Олдвин деланно рассмеялся, но Заграт пропустил его протест мимо ушей и продолжил объяснение:
— И вот вы узнаете способ удержать любовь Гуайрэ. Заклинание преображения! Конечно, вы дадите согласие. И еще зим десять она будет вашей. Но потом неизбежно расставание. Вот так обстоят дела.
— Насколько я понимаю, Конан находится на первом этапе своих отношений с Гуайрэ, — заметил Олдвин.
— Да. И мы очень надеялись на его сотрудничество.
— Нет, он вполне доволен своей долей, — сказал Олдвин.
И потрогал разбитый нос.
— Крайне неприятный человек, — вздохнул Заграт. — Возможно, придется устранить его.
— Что ж, — Олдвин осторожно избавился от комка крови, застрявшего в ноздре, — буду только рад. Но объясните мне одну вещь. Почему вы так стремитесь разрушить королевство Гуайрэ?
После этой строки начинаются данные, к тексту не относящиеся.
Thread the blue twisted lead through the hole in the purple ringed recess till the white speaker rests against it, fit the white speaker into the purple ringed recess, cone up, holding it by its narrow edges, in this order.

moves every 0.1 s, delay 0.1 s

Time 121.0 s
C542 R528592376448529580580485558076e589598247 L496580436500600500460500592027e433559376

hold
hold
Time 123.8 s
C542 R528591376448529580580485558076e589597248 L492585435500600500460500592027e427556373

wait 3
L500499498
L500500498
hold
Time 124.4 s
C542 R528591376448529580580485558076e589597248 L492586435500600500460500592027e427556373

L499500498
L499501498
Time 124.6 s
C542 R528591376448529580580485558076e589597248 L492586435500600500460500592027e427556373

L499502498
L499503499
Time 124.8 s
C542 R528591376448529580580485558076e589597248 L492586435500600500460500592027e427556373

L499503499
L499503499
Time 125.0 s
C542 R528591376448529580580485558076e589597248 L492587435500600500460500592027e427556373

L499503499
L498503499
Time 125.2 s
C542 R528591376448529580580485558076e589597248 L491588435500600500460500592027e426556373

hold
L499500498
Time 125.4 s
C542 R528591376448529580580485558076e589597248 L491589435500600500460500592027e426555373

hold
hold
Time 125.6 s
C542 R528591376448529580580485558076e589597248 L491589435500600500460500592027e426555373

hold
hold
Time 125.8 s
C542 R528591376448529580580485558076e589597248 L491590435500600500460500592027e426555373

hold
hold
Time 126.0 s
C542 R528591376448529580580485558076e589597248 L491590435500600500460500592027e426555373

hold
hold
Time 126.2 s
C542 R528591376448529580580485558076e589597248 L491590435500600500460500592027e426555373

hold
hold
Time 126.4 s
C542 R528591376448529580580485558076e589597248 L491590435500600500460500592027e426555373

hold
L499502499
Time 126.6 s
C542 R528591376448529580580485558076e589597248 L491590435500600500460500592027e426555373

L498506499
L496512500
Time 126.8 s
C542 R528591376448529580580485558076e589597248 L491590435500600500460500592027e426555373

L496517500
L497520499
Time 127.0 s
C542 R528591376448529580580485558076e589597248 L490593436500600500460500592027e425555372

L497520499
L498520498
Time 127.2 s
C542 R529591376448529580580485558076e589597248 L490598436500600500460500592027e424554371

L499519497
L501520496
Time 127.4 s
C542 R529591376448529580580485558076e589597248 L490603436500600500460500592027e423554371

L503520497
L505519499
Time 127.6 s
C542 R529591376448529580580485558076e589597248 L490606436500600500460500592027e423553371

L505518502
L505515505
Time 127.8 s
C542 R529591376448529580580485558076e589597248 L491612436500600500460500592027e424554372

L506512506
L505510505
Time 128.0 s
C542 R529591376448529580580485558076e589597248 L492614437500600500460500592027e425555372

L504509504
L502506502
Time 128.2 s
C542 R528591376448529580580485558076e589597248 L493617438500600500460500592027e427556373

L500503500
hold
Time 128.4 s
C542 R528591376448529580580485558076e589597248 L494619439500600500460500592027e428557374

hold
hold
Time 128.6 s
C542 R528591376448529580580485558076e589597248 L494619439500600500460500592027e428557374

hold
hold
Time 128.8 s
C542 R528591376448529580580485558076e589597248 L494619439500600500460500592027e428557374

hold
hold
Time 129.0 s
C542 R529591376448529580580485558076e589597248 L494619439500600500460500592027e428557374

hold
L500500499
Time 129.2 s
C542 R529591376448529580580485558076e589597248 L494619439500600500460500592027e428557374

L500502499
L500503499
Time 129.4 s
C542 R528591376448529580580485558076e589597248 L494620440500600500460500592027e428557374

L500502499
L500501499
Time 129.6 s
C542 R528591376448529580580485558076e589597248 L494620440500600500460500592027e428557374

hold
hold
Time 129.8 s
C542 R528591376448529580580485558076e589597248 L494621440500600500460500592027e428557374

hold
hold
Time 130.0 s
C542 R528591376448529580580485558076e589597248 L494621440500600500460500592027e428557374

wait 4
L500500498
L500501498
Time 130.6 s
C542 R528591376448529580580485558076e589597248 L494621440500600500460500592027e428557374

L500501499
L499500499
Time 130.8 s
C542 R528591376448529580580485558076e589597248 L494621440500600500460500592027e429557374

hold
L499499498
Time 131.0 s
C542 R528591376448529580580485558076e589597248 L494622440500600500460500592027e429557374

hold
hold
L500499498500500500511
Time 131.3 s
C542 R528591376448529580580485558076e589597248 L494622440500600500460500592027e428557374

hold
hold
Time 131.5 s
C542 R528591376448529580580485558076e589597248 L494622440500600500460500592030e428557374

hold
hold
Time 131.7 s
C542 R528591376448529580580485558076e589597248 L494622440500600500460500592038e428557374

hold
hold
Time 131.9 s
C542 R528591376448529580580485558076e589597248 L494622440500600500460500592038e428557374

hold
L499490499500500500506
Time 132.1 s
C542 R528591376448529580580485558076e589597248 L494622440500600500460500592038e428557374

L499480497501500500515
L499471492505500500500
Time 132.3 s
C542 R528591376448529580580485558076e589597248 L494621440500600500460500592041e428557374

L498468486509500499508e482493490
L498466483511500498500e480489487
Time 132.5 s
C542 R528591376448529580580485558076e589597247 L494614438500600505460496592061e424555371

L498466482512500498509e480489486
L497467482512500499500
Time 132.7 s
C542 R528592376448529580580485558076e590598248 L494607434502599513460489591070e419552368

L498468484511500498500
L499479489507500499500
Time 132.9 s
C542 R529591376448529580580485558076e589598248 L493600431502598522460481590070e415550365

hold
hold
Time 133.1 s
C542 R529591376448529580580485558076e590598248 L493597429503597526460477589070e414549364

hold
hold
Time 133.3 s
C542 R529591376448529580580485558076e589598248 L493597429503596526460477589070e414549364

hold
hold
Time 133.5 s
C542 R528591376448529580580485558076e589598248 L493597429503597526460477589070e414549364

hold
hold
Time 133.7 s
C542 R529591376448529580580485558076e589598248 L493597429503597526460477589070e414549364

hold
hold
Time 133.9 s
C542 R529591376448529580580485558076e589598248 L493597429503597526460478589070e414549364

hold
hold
— Разрушить? — Заграт весь затрясся от беззвучного смеха. — Кто здесь говорит о разрушении? Только не я! Гуайрэ застыла на месте, как я и говорил, и вместе с ней застыло ее призрачное пустынное королевство. Но зим двадцать назад начались некие процессы, над которыми не властна даже Гуайрэ. Я говорю об изменениях здешней почвы. Зыбучие пески распространяются все шире. Они скоро захватят наш оазис. Недавно мы видели, как по стене дворца прошла трещина. Если мы ничего не предпримем, наш мир попросту рухнет и погребет нас под собой.